We shouldn’t view this expense as a cost – in many ways it’s actually an investment, it creates opportunities for growth and avoids the build-up of physical risk and reduces the chance of triggering the worst effects. most catastrophic of climate change. It’s also important to remember that the world may actually be able to afford it. From other research we’ve done, we’ve found that the global toll has tripled significantly over the past 20 years. And so there’s a whole bunch of capital that’s actually looking for productive uses. We have the financing capacity and many of these investments are paying off. It is important to think about collaboration between the public and private sectors, for example, to reduce the risk of some of these investments. We may also need collaboration between the private sector and financial institutions to manage some of this risk and help deploy capital. There is also a need to strengthen collaboration between stakeholder groups to direct capital flows to where they are needed, and we may also need to think about entirely new types of financial instruments, whether voluntary carbon markets to generate capital flows or special purpose vehicles to help decommission high-emitting assets, etc. We’ve talked a lot about the net zero transition about technological innovation. I also think that we need to think about other types of innovation, for example, business model innovation or innovation with financial instruments.
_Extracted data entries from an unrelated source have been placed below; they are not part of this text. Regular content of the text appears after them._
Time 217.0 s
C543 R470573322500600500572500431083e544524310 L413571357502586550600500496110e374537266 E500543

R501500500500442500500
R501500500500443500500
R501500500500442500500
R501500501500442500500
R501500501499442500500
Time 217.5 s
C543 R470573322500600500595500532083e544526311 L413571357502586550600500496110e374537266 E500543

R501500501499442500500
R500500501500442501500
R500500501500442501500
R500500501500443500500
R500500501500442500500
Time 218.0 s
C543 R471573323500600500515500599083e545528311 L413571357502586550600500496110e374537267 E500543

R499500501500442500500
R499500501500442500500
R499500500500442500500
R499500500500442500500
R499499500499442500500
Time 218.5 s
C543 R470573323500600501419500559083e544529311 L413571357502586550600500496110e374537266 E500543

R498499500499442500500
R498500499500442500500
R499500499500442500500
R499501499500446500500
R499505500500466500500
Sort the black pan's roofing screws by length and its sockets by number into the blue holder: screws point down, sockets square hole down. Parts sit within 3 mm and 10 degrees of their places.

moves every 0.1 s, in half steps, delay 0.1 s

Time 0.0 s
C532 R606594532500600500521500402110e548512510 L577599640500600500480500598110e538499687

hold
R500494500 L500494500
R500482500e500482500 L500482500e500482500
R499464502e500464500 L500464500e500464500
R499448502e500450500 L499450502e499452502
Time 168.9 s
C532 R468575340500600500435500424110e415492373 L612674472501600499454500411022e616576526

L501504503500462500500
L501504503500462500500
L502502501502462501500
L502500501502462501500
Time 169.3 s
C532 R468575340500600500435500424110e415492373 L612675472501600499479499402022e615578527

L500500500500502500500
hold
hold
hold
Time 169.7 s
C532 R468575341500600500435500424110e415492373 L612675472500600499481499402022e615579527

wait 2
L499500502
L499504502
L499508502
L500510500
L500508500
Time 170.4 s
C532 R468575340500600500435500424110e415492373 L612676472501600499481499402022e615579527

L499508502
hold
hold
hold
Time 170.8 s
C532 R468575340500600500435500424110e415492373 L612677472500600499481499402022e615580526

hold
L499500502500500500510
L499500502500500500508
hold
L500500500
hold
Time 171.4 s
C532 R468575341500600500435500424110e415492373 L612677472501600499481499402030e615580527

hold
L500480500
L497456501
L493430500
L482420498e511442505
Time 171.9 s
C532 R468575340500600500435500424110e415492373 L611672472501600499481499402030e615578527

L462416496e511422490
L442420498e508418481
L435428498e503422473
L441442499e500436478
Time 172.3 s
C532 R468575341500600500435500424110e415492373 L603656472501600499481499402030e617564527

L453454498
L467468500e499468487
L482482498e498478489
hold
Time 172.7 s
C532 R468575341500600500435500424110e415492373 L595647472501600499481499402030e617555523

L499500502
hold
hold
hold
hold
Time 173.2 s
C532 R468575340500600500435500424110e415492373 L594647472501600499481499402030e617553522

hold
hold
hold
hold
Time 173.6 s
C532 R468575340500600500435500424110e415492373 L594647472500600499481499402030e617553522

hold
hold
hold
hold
What steps can business leaders take now to ensure their businesses can sustain themselves and thrive during the transition?

The first thing companies should consider doing is to do a solid comprehensive assessment of the potential. Based on these assessments, [they can] develop plans both for decarbonization, but also to manage these risks and opportunities. Depending on the nature of the business, the focus may be on their scope 1 shows or their scope 3 shows. It may not be their own shows at all, but rather their business models themselves and the nature of their products. Doing the analysis indicates what is the most urgent action. If you think about both increased physical risk and the net zero transition, it’s very important for business leaders to realize that this actually affects every business decision a company makes, in one way or another. another, shape or form – how companies think about capital allocation, strategy, operations and supply chains, R&D. We have a chart in the report and in chapter five of the report that shows a set of about 20 to 25 different business decisions and how each of those decisions will change if the net zero transition is built into it. This will require entirely new capabilities in the organization to integrate climate into all of their decision-making.

So one of the questions companies need to ask is, for each function in the organization, do they understand how that function would evolve if climate considerations were taken into account? Our hope is that by publishing this kind of evidence base [report], it can lead, inspire greater and more thoughtful, more decisive action. We need this action for two reasons. One is, of course, the avoidance of physical hazards. The second, equally worrying in the short term, at least, is the risk of a more disorderly transition, where displacements and adjustments are not managed.

Dr. Mekala Krishnan’s responses have been condensed and edited for brevity and clarity.


on the horizon

The Danish Consumer Ombudsman publishes an English translation of its guide to greenwashing, which offers several examples of both accurate and misleading ways of marketing products.